The passing rate of the analysis is expected to be 100% in ideal cases, but in practice this may not be achieved. Medical physicists must investigate failed points. After analysis, the points that cannot pass must be searched and compatibility must be checked because this point can occur in the lung, heart, or anywhere in the body except the critical organs. Analysis results should be evaluated clinically.

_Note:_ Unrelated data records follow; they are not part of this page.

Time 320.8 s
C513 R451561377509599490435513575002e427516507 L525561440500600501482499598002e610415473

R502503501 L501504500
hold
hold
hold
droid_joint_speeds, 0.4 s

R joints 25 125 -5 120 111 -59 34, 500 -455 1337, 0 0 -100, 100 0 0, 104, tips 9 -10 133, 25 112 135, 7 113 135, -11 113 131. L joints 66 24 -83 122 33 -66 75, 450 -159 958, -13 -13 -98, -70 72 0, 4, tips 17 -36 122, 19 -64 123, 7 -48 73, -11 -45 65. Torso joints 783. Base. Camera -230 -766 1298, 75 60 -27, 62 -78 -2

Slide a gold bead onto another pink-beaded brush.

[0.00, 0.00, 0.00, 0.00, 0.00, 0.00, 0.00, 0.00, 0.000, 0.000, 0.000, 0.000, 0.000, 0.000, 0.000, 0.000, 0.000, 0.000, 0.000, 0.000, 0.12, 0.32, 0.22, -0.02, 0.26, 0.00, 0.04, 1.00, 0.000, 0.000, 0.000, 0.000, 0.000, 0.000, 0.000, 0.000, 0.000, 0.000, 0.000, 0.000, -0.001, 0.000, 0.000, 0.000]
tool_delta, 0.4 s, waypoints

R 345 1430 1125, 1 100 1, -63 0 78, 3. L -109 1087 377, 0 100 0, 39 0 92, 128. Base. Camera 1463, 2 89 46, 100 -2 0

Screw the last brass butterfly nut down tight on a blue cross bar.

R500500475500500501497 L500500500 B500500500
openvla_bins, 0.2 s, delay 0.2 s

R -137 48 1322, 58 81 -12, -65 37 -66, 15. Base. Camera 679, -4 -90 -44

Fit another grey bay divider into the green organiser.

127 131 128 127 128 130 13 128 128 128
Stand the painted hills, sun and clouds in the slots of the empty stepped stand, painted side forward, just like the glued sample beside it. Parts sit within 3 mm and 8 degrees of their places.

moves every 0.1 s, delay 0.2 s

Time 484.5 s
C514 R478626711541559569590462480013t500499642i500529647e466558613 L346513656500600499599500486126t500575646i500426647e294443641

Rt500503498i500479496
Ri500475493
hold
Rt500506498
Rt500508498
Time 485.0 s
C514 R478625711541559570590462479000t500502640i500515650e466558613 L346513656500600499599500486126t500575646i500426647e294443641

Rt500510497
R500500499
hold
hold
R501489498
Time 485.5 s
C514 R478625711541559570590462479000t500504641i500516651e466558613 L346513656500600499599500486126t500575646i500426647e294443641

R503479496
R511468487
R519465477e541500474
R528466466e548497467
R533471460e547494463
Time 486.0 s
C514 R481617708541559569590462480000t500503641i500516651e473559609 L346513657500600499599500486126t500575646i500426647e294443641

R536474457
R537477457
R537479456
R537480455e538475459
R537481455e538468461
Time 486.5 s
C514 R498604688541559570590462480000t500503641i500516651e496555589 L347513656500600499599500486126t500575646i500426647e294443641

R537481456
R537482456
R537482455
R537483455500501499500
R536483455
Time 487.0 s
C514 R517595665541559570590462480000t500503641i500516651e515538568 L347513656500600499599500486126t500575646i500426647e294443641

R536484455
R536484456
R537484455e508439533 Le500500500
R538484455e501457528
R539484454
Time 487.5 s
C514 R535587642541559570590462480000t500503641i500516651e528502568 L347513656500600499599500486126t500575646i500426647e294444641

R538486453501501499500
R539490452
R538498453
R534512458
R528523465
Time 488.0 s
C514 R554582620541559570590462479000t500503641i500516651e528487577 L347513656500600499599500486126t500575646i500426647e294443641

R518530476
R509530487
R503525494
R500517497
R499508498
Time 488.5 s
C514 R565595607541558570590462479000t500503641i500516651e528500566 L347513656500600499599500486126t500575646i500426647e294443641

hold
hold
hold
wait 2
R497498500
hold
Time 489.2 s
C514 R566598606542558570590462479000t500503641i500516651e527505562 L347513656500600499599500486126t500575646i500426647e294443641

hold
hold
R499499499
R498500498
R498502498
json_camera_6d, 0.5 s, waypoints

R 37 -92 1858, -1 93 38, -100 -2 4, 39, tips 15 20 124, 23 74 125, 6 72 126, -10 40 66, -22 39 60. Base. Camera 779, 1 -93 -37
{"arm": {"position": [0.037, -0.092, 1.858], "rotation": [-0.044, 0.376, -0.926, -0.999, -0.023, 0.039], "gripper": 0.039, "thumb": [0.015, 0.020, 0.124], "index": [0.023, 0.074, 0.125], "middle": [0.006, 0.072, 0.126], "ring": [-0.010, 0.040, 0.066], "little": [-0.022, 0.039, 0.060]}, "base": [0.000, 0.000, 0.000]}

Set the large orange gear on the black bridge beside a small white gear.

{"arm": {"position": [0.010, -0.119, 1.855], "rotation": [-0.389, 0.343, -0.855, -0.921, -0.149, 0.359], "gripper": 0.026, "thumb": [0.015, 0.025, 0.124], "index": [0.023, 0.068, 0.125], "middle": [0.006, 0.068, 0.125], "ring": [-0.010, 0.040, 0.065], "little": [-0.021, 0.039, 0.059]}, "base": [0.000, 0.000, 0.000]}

If an error is observed at the edge of the collimators which are parallel to the MLC motion direction, the error is usually caused by modeling of field size in the treatment planning system. During treatment, some leaves stay in the field without moving for a long time in respect to the beam time. In such cases, if the leaf transmission value is defined improperly in the treatment planning system, failed points are observed in low dose regions. This failure is an indicator of wrong leaf transmission value insertion.

5 Conclusion

Heartbreaking results of IMRT applications in the news prove the importance of QA. Obviously, there is no perfect system and for this reason, the desired treatment may not be given. Quality control is in effect from the beginning of system installation to the end of patient treatment. Measurements regarding LINAC should be made correctly and must be installed correctly in the treatment planning system. As in every process, this process must also be checked. The QA program for the LINAC should be applied in a sustainable way. After the approval of device suitability, it is still important to perform QA to avoid the errors that may occur. QA for patients gives feedback about the status of the system at the same. Different software can offer more than one analysis method, and the job of a medical physicist is not to search for the analysis methods where a plan exists, but to examine the analysis methods that fail.